In the year and a half or so before his death, my dad called me once or twice a week. Talking to him was never a quick thing. Entering into a phone conversation with my father was an investment of time and energy. Our conversations had a predictable flow. We’d start with an exchange of pleasantries, “how are things?” “how is work?” Then we would move into a series of sports topics for the meat of the conversation. Then would come the politics portion – especially over the last year or so. He would almost always launch into a rant about how conservative and racially insensitive the people in Oklahoma were. Something I have never experienced in my numerous visits there. I think he just hated living in a ‘red state’ and this was his way of lashing out. He almost always had a long, dramatically embellished story about a neighbor or a child who supposedly said something so racist that it sounded like something out of Selma lunch counter in the late 1950s. There were always references to a precious sentimentality to which he clung from his past. It would often involve the valor of my grandfather or the philosophical and moral conviction of my grandmother. They were his heroes as well as his parents.

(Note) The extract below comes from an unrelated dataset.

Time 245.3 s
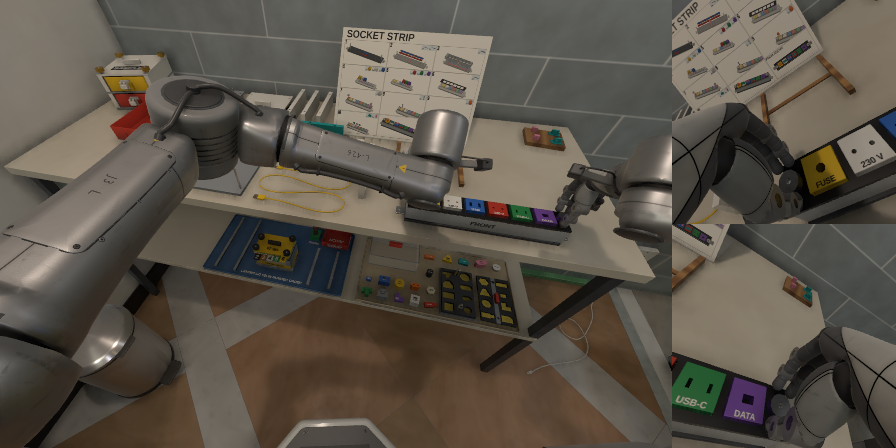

We would almost always begin the wind down of any phone conversation with a more sincere exchange of “so, how are things going?” and “how are the girls”. Then he would tell me he loved me; “I love you, boy” or “I love you, big guy”. I told him that I loved him too, but not with the same conviction. I’m certain he knew I loved him and he did hear it, but I never gushed it like he did. I robbed him of that. I’m sure it has something to do with the fact that he dragged me through a litany of stories and memories that were not true on any level. I thought I understood why he told those stories. I’m pretty sure I didn’t.

Too often, instead of going along for that sixty minute ride down a memory lane that really only existed in his mind, I flipped open my phone and pushed the ‘ignore’ button on my phone. While I always got around to calling him back, I never considered that perhaps he needed the connection of his beloved son at that moment in his life. Maybe he needed to tell those stories and feel a special connection to family and a past that often required the emotional bandage of an embellished story of family love and togetherness. No matter, he loved me and only wanted the sound of my voice. With the frivolous swipe of my thumb I rejected him – not just his call, but his reach for me.

My guilt and regret is in full effect; this is how it feels. The truth is that sting is starting to fade and his absence is starting to take its place in my life. My dad is gone and this is now my place in life’s cycle. At my age, questions about our parents take nothing for granted and are almost always framed in the context, “are both of your parents still around?”

Being a father in the midst of a divorce myself I have recognized some of the similarities of our situations. The painful aspects draw inevitable comparisons to the pain that I now can imagine more clearly that my dad must have felt. As I consider my future as a father and a soon to be divorced man, I fear that his path could be mine. The concept of bearing his cross in any way or making some of the same mistakes as he and the ghosts of what I have always considered the ridiculous Biblical concept of “sins of a father” seem to be something from which I am beginning to run from no matter how disconnected from reality or crazy they sound. I am my own man with my own way to go. My father’s ills and struggles are his. I know this yet feel stalked by what I now see was his pain. The depth of it and its lasting affects haunt me and bog me down in the form of this guilt over a rejected cell phone call.

So, my quest here will be to fill in the gaps of what I feel. Sort through some of my own most intimate fears about myself and my place by dipping into the emotion and pain caused by the fracturing of my family. I think that the logical path through this starts with the discovery of who my dad was, and why. Some of us are who we are and that’s that. Others are who they are for a reason. There was a reason my dad was who and how he was. I’m not so sure about me, but I need to know.